Quantitative Trading • FinTech • NLP & Machine Learning
Developed an NLP-based quantitative trading framework using Python, machine learning, and financial news sentiment analysis to generate trading signals, evaluate market sentiment, and simulate trading performance through a backtesting engine and interactive dashboard.
The project focused on integrating Natural Language Processing (NLP), machine learning, and quantitative trading concepts into a sentiment-driven trading strategy capable of analysing financial news headlines and converting market sentiment into actionable trading signals.
The system processed financial news data, extracted entities using NLP techniques, classified sentiment, generated trading signals, and evaluated portfolio performance using historical market data and backtesting frameworks.
Traditional quantitative strategies often rely only on historical price movements and technical indicators. This project aimed to incorporate market sentiment and financial news analysis into trading decision-making frameworks to improve signal generation and market interpretation.
The primary objective was to evaluate whether sentiment extracted from financial news headlines could improve directional market predictions and enhance trading strategy performance.
The NLP pipeline utilised Named Entity Recognition (NER) to identify companies and organisations mentioned within financial headlines. Sentiment classification models categorised headlines into Positive, Negative, and Neutral classes using TF-IDF vectorization and machine learning classification techniques.
Event classification further categorised news into earnings announcements, product launches, regulatory developments, and market updates to improve contextual interpretation of market-moving information.

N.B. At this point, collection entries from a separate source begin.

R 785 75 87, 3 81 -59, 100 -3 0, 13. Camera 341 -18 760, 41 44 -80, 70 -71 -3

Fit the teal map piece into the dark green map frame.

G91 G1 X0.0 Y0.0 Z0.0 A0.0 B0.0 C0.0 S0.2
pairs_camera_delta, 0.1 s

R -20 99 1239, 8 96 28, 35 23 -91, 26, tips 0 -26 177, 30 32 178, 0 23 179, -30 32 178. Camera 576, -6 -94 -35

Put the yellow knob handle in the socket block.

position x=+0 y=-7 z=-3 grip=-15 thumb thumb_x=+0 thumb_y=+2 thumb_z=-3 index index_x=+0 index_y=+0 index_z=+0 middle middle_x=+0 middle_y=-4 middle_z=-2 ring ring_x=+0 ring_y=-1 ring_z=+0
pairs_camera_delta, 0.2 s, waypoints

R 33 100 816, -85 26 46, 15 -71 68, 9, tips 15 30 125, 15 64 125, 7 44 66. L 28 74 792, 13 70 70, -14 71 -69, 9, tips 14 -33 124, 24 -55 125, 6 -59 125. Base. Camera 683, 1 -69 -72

Generated signals were tested against historical stock price data through a simulated trading engine to evaluate profitability, portfolio growth, and signal effectiveness.
An interactive dashboard was developed using Streamlit to visualise strategy performance, sentiment distributions, signal frequencies, portfolio value growth, and detailed trade-level data.

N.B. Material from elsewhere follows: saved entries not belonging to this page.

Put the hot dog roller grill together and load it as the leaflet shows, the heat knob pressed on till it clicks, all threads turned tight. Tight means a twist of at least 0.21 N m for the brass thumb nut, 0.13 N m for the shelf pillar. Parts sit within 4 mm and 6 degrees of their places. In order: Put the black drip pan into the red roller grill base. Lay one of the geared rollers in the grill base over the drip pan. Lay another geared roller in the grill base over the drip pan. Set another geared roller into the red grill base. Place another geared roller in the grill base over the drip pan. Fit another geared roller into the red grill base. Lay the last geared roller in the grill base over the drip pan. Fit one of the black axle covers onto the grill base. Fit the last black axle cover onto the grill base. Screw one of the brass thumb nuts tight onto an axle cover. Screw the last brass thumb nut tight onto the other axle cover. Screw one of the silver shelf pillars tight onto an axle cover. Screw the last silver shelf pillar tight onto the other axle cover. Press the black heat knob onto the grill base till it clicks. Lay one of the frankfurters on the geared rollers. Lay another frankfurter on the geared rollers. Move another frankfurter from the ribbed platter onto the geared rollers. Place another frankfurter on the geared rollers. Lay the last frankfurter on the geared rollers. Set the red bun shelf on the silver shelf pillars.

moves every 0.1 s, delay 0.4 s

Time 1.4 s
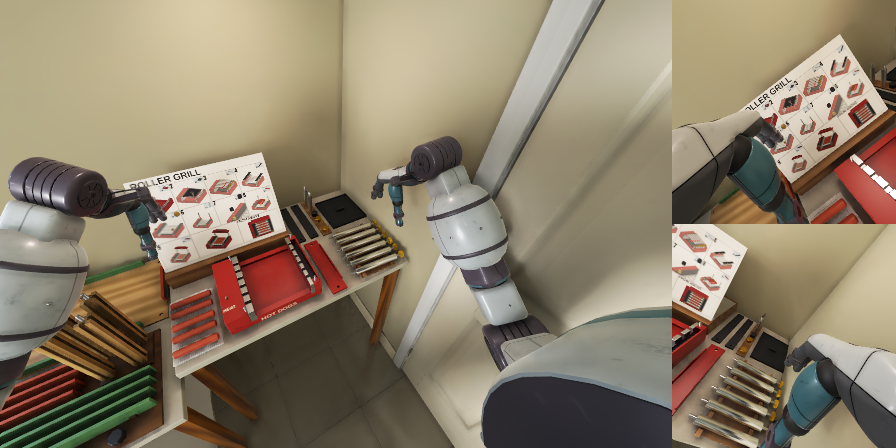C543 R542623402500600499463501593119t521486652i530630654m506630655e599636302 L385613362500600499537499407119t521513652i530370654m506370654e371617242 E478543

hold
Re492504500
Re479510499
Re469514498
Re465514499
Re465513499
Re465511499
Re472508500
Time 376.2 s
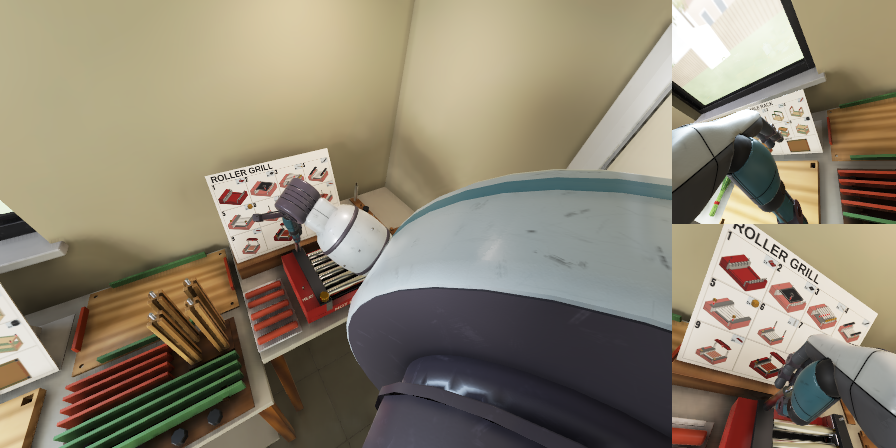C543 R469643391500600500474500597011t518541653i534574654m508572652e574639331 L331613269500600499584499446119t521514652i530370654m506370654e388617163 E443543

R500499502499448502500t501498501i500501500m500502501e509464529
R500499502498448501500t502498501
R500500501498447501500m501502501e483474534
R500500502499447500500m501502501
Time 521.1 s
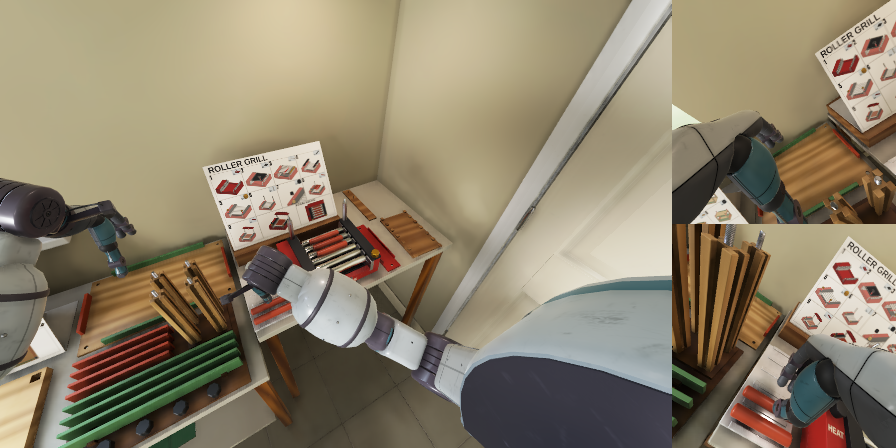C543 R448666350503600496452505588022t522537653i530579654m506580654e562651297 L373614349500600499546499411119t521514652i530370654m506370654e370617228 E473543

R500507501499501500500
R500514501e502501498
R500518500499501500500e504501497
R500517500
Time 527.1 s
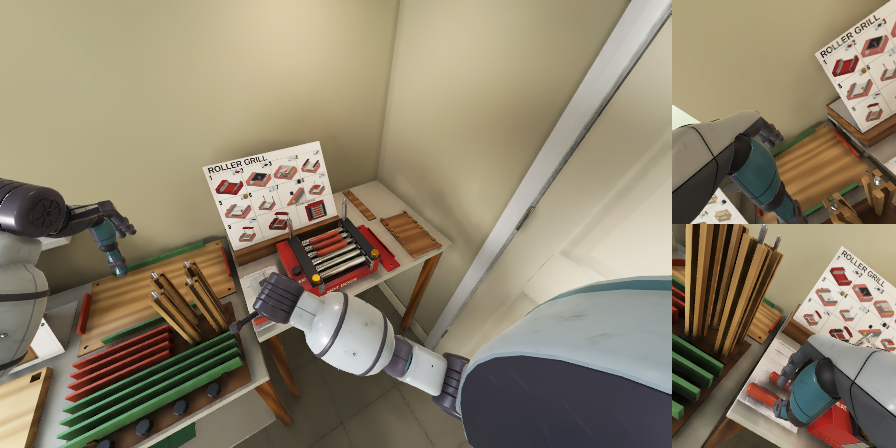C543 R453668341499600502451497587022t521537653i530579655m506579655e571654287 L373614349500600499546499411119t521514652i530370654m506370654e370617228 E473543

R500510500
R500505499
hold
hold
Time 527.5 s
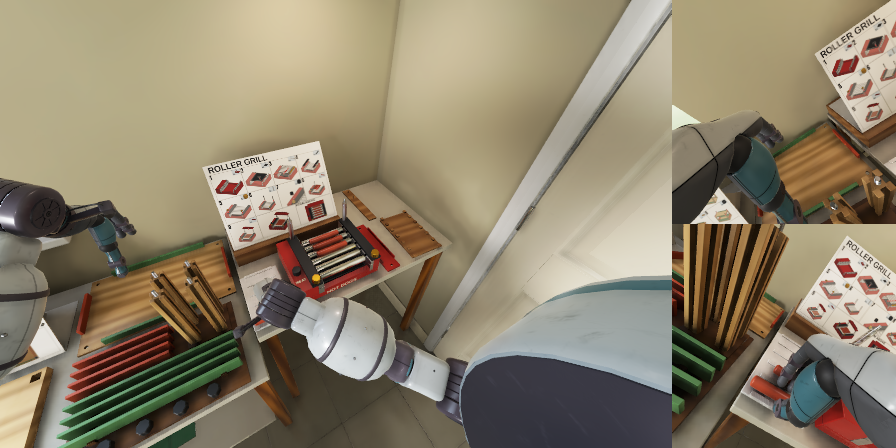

Backtesting analysis generated approximately 5.18% portfolio return during testing with dynamic portfolio tracking, sentiment monitoring, and signal-performance evaluation.
Risk-adjusted evaluation included metrics such as Sharpe Ratio and Maximum Drawdown to assess portfolio stability and trading consistency.
Developed practical understanding of how quantitative finance, NLP, and machine learning techniques can be integrated into market intelligence and trading systems.
The project strengthened capabilities in data-driven trading analysis, financial technology workflows, Python-based analytics, sentiment modelling, and quantitative strategy evaluation.